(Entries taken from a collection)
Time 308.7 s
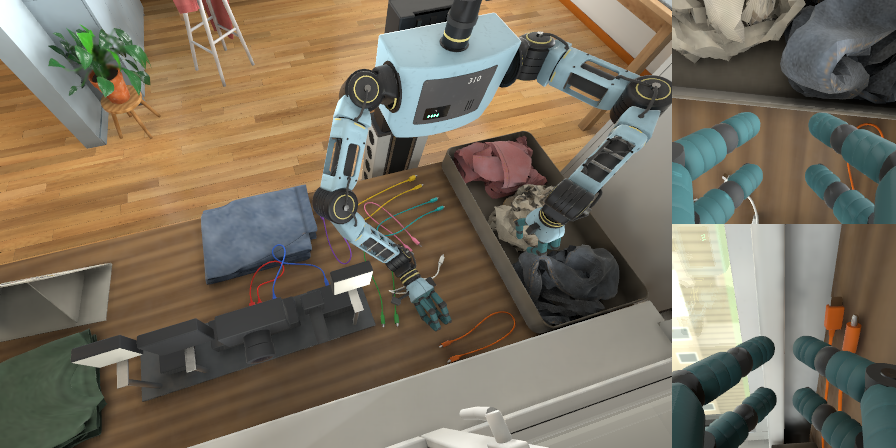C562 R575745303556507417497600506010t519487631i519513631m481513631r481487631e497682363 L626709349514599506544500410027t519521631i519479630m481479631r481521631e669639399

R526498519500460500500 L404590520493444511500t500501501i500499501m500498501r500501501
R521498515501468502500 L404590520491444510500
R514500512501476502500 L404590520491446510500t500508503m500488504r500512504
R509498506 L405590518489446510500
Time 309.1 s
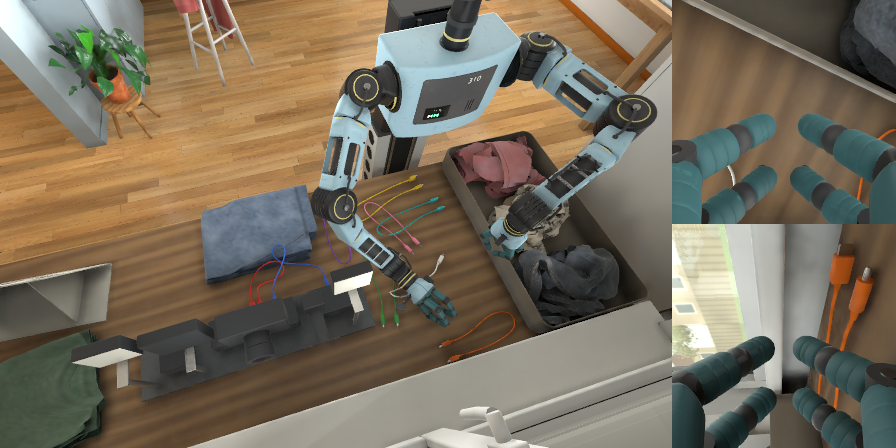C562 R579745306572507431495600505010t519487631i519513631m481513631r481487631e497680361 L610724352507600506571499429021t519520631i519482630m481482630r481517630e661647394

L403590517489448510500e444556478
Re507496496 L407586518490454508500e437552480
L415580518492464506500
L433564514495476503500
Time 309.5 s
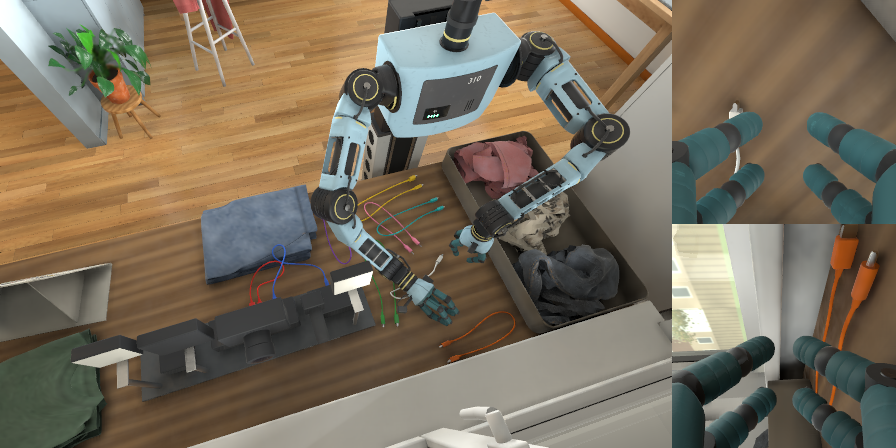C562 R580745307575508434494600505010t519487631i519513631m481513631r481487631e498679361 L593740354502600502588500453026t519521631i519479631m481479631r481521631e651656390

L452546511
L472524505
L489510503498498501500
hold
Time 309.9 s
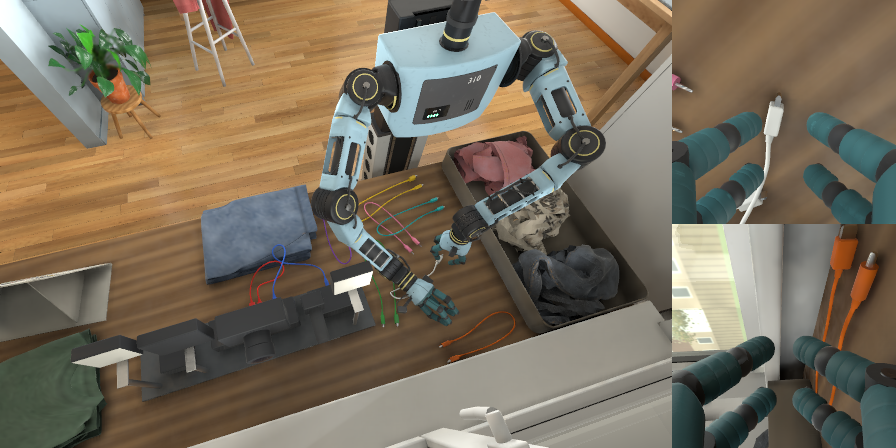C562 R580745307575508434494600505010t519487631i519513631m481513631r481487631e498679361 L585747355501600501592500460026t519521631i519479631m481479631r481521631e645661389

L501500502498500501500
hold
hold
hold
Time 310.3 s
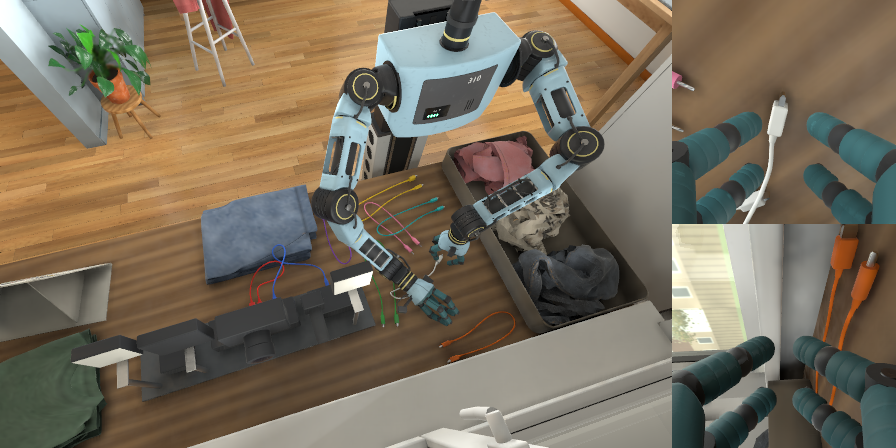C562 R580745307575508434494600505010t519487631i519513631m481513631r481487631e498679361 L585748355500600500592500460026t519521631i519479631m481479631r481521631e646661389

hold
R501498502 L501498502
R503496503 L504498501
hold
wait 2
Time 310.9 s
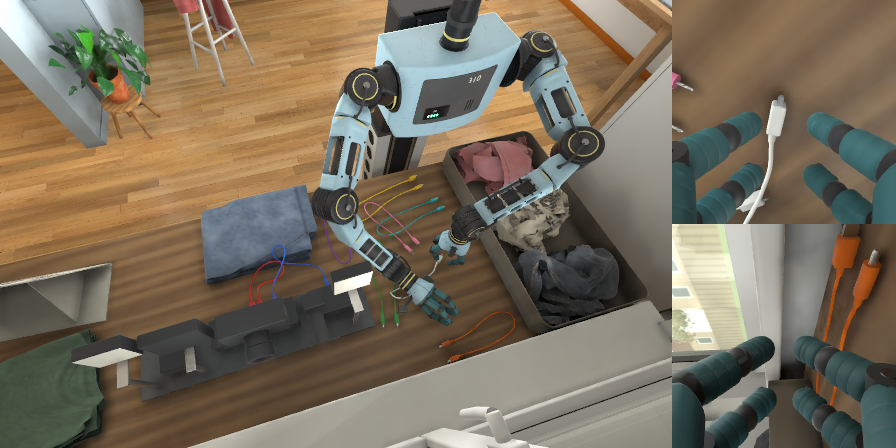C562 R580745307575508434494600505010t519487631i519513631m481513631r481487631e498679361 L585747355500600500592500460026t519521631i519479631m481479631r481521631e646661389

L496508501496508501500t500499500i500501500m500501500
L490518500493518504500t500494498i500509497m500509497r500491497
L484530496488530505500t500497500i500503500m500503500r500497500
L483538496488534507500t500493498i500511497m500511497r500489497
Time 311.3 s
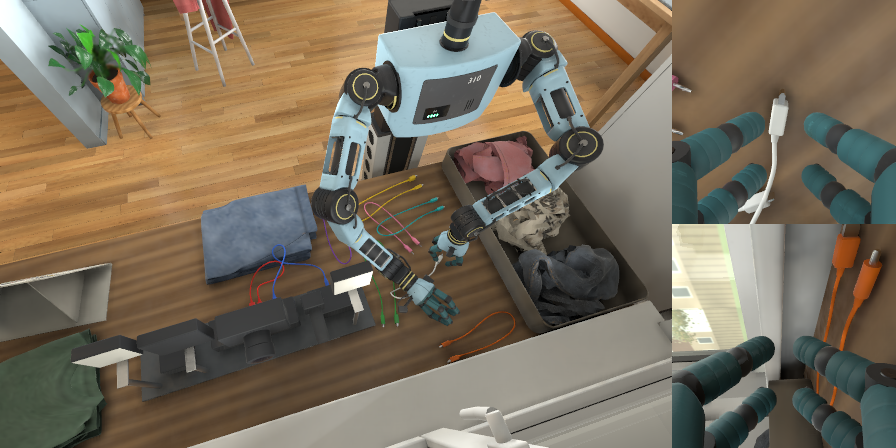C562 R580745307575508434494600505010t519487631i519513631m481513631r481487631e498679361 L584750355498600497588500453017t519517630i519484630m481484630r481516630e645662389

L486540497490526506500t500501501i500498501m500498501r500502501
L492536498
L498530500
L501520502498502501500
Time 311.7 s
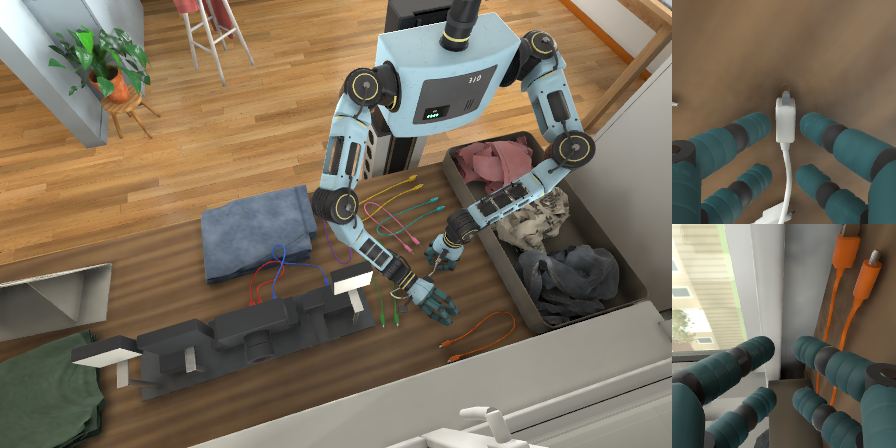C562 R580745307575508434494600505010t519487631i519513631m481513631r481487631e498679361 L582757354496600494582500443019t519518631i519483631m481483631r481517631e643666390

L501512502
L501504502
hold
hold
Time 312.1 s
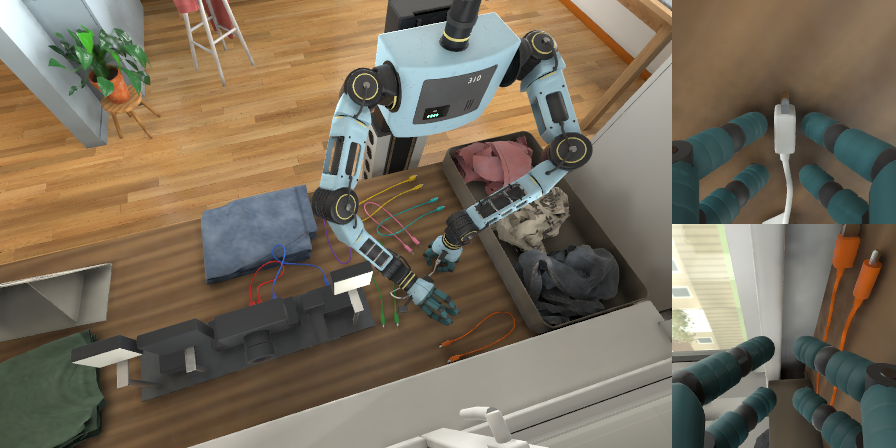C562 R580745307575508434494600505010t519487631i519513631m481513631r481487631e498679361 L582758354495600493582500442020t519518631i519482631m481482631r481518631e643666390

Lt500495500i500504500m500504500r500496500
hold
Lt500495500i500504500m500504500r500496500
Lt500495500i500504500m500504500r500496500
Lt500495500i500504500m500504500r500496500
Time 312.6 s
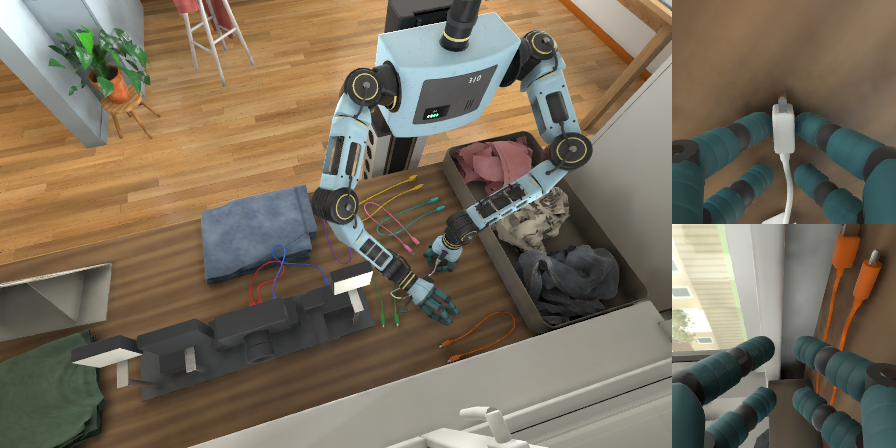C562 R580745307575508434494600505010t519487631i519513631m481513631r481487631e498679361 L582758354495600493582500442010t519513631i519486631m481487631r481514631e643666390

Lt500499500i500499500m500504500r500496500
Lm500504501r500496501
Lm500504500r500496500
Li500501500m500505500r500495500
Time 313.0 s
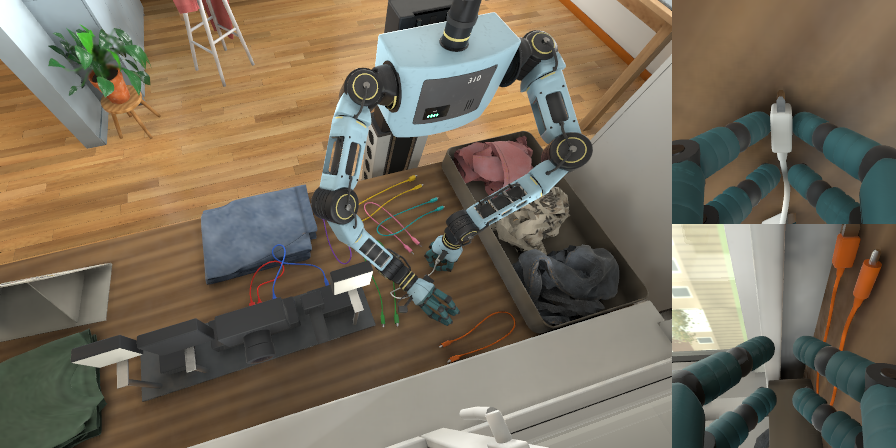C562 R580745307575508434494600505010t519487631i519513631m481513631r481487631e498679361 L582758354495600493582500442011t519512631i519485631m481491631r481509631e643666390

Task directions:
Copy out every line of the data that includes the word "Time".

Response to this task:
Time 308.7 s
Time 309.1 s
Time 309.5 s
Time 309.9 s
Time 310.3 s
Time 310.9 s
Time 311.3 s
Time 311.7 s
Time 312.1 s
Time 312.6 s
Time 313.0 s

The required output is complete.